Pomerium using Docker

In the following quick-start, we'll create a minimal but complete environment for running Pomerium with containers.

Prerequisites

• A configured identity provider
• Docker and docker-compose
• TLS certificates

Configure

Configuration file

Create a configuration file (e.g config.yaml) for defining Pomerium's configuration settings, routes, and access-policies.

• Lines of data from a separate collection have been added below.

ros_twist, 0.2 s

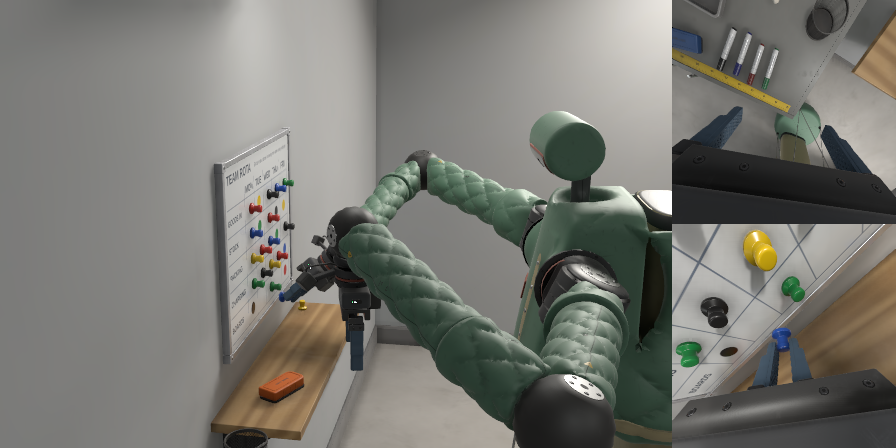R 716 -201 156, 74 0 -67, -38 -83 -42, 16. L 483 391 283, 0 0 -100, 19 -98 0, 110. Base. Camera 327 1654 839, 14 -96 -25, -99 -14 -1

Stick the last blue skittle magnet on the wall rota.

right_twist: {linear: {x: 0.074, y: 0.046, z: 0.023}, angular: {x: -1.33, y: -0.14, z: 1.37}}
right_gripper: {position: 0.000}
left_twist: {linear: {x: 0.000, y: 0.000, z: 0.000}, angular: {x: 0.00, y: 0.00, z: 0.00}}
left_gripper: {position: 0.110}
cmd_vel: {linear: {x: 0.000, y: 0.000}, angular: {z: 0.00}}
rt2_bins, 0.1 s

Consider the following example:

# See detailed configuration settings : https://www.pomerium.io/docs/reference/reference/

# this is the domain the identity provider will callback after a user authenticates
authenticate_service_url: https://authenticate.localhost.pomerium.io

# certificate settings:  https://www.pomerium.io/docs/reference/certificates.html
autocert: true

# REMOVE FOR PRODUCTION
autocert_use_staging: true

# identity provider settings : https://www.pomerium.io/docs/identity-providers.html
idp_provider: google
idp_client_id: REPLACE_ME
idp_client_secret: REPLACE_ME

# Generate 256 bit random keys  e.g. `head -c32 /dev/urandom | base64`
cookie_secret: WwMtDXWaRDMBQCylle8OJ+w4kLIDIGd8W3cB4/zFFtg=

# https://www.pomerium.io/configuration/#policy
policy:
  - from: https://httpbin.localhost.pomerium.io
    to: https://httpbin.org
    allowed_users:
      - bdd@pomerium.io

Ensure the docker-compose.yml contains the correct path to your config.yaml.

Autocert Docker-compose

Ensure you have set up the requisite DNS and port forwarding in TLS certificates

Download the following docker-compose.yml file and modify it to:

• generate new secrets
• mount your TLS certificates
• mount your config.yaml configuration file
• Set autocert_use_staging to false once you have finished testing

version: "3"
services:
  pomerium:
    image: pomerium/pomerium:latest
    environment:
      # Generate new secret keys. e.g. `head -c32 /dev/urandom | base64`
      - COOKIE_SECRET=V2JBZk0zWGtsL29UcFUvWjVDWWQ2UHExNXJ0b2VhcDI=
    volumes:
      # Use a volume to store ACME certificates
      - pomerium:/data:rw
    ports:
      - 443:443

  # https://httpbin.corp.beyondperimeter.com --> Pomerium --> http://httpbin
  httpbin:
    image: kennethreitz/httpbin:latest
    expose:
      - 80

Please note that you should use a persistent volume to store certificate data, or you may exhaust your domain quota on Let's Encrypt.

Wildcard Docker-compose

Download the following docker-compose.yml file and modify it to:

• generate new secrets
• mount your TLS certificates
• mount your config.yaml configuration file

version: "3"
services:
  pomerium:
    image: pomerium/pomerium:latest
    environment:
      # Generate new secret keys. e.g. `head -c32 /dev/urandom | base64`
      - COOKIE_SECRET=V2JBZk0zWGtsL29UcFUvWjVDWWQ2UHExNXJ0b2VhcDI=
    volumes:
      # Mount your domain's certificates : https://www.pomerium.io/docs/reference/certificates
      - ~/.acme.sh/*.corp.beyondperimeter.com_ecc/fullchain.cer:/pomerium/cert.pem:ro
      - ~/.acme.sh/*.corp.beyondperimeter.com_ecc/*.corp.beyondperimeter.com.key:/pomerium/privkey.pem:ro
      # Mount your config file : https://www.pomerium.io/docs/reference/reference/
      - ../config/config.minimal.yaml:/pomerium/config.yaml:ro
    ports:
      - 443:443

  # https://httpbin.corp.beyondperimeter.com --> Pomerium --> http://httpbin
  httpbin:
    image: kennethreitz/httpbin:latest
    expose:
      - 80

Run

Finally, simply run docker compose.

docker-compose up

Docker will automatically download the required container images for Pomerium and httpbin. Then, Pomerium will run with the configuration details set in the previous steps.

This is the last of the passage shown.